Selecting diagonal elements:

arr = np.arange(16).reshape(4, 4)

# Main diagonal
diag = np.diag(arr)  # [0 5 10 15]

# Custom diagonal using indices
rows = np.arange(4)
cols = np.arange(4)
diagonal = arr[rows, cols]

# Anti-diagonal
anti_diag = arr[rows, rows[::-1]]  # [3 6 9 12]

Selecting blocks:

arr = np.arange(64).reshape(8, 8)

# Select 2x2 blocks
block_rows = np.array([0, 0, 1, 1])
block_cols = np.array([0, 1, 0, 1])
blocks = arr[block_rows[:, None], block_cols]

# More elegant block selection
def get_block(arr, start_row, start_col, height, width):
    return arr[start_row:start_row+height, start_col:start_col+width]

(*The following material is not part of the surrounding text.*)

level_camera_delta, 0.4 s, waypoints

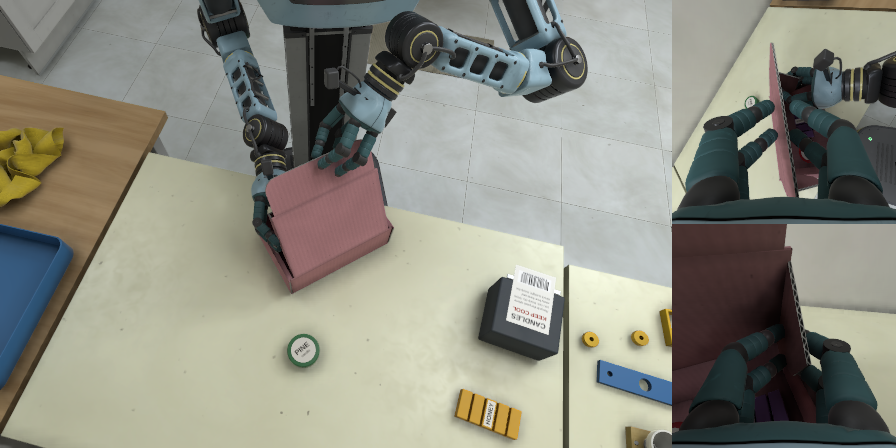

block = get_block(arr, 2, 3, 3, 3)

Performance Considerations

Basic slicing is faster than fancy indexing because it returns views:

import time

arr = np.random.randn(1000, 1000)

# Fast: view operation
start = time.time()
for _ in range(1000):
    view = arr[100:200, 200:300]
print(f"Slicing: {time.time() - start:.4f}s")

# Slower: copy operation
start = time.time()
for _ in range(1000):
    copy = arr[[i for i in range(100, 200)], :]
print(f"Fancy indexing: {time.time() - start:.4f}s")

Use boolean indexing efficiently:

# Inefficient: creates intermediate boolean array for each condition
result = arr[(arr > 0) & (arr < 10) & (arr % 2 == 0)]

# More efficient: use np.where for complex conditions
indices = np.where((arr > 0) & (arr < 10) & (arr % 2 == 0))
result = arr[indices]

# Or use np.extract
result = np.extract((arr > 0) & (arr < 10) & (arr % 2 == 0), arr)

Understanding these indexing patterns enables efficient data manipulation in scientific computing, image processing, and machine learning pipelines where selecting specific array regions is fundamental to algorithm implementation.